Question

Question: Figure shows the potential energy U (x) of a solid ball that can roll along an xaxis. The scale on the Uaxis is set by U_s =100j. The ball is uniform, rolls smoothly, and has a mass of 0.400 kgIt is released at x = 7.0 mheaded in the negative direction of the xaxis with a mechanical energy of 75 J (a) If the ball can reach x = 0 m, what is its speed there, and if it cannot, what is its turning point? Suppose, instead, it is headed in the positive direction of the xaxis when it is released at x = 7.0 m with 75J(b) If the ball can reach x = 13m, what is its speed there, and if it cannot, what is its turning point?

Short answer

Answer

1. The ball does not reach x = 0 m. The turning point of the ball is at x = 2 m .
2. The ball reaches the pointx = 13 m . Its velocity there is 7.3 m.

Step-by-step solution

Given

1. The mass of the ball is M = 0.4 KJ
2. The mechanical energy of the ball at x =7 is 75J

To understand the solution

Using the law of conservation of energy, we can find the P.E at the turning point.
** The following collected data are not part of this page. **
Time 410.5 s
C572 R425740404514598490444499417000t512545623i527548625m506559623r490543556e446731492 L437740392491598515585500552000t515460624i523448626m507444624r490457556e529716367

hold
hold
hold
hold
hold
Then observing the graph, we can find that point. From that, we can conclude whether the ball reaches x = 0 m.

For part b, by observing the graph, we can conclude whether there is a turning point at x = 13 m. Then we can use the law of conservation of energy to find the total energy at point x = 13 m.

From the graph, we will get the P.E at that point. Then substituting it in the total energy, we will get the total K.E of the ball at x = 13 m. Then substituting$\omega$in terms of v and the M.I of the ball (sphere) we will get the value for velocity of the ball at the point x = 13 m.

The law of conservation of energy is,

U + K = Constant

The angular velocity is given as-

$\mathbf{\omega }\mathbf{=}\frac{\mathbf{v}}{\mathbf{R}}$

(a) If the ball can reach , Calculate its speed there, and if it cannot, calculate its turning point

Let the turning point be A.

The energy at x = 7.0 m is 75 J. So, according to the conservation of energy, the energy at point A is,

$$\begin{gathered} E=K+U \\ =\frac{1}{2}m{v}^2+\frac{1}{2}I{\omega }^2+U \\ =75\text{J} \end{gathered}$$

At the turning point, velocity and angular velocity is zero. So, the above equation becomes,

. U = 75 J

From the given graph, we can infer that it is at point X = 2.00m.

Therefore, we can conclude that the ball does not reach the origin.

(b) If the ball can reach , calculate its speed there, and if it cannot, calculate is its turning point

From part (a), we can say that the turning point should have P.E (U) equal to 75J, and from the graph, we get there is no such point after x = 7.0 m. So, it is not possible to have turning point at x = 13 m .

By energy conservation, we can write that,

$$\begin{gathered} E=K_{translational}+K_{rotational}+U \\ =75\text{J} \\ \frac{1}{2}m{v}^2+\frac{1}{2}I{\omega }^2+U=75\text{J} \end{gathered}$$

From the given graph, we can infer that,

U = 60 J

So,

$$\begin{gathered} \frac{1}{2}m{v}^2+\frac{1}{2}I{\omega }^2+60\text{J}=75\text{J} \\ \frac{1}{2}m{v}^2+\frac{1}{2}I{\omega }^2=15\text{J} \end{gathered}$$

But, we know that rotational inertia the ball is,

$I=\frac{2}{5}M{R}^2$

The relation between v and ω is,

$\omega =\frac{v}{R}$

So,

$$\begin{gathered} \frac{1}{2}m{v}^2+\frac{1}{2}\times \frac{2}{5}M{R}^2(v^2/R^2)=15\text{J} \\ \frac{1}{2}m{v}^2+\frac{1}{5}m{v}^2=15\text{J} \\ \frac{7}{10}m{v}^2=15\text{J} \\ 0.7\left(0.4\text{kg}\right){\text{v}}^2=15\text{J} \\ v=7.3m/s \end{gathered}$$

Therefore, the velocity of the ball at point x = 13 m is 7.3 m/s.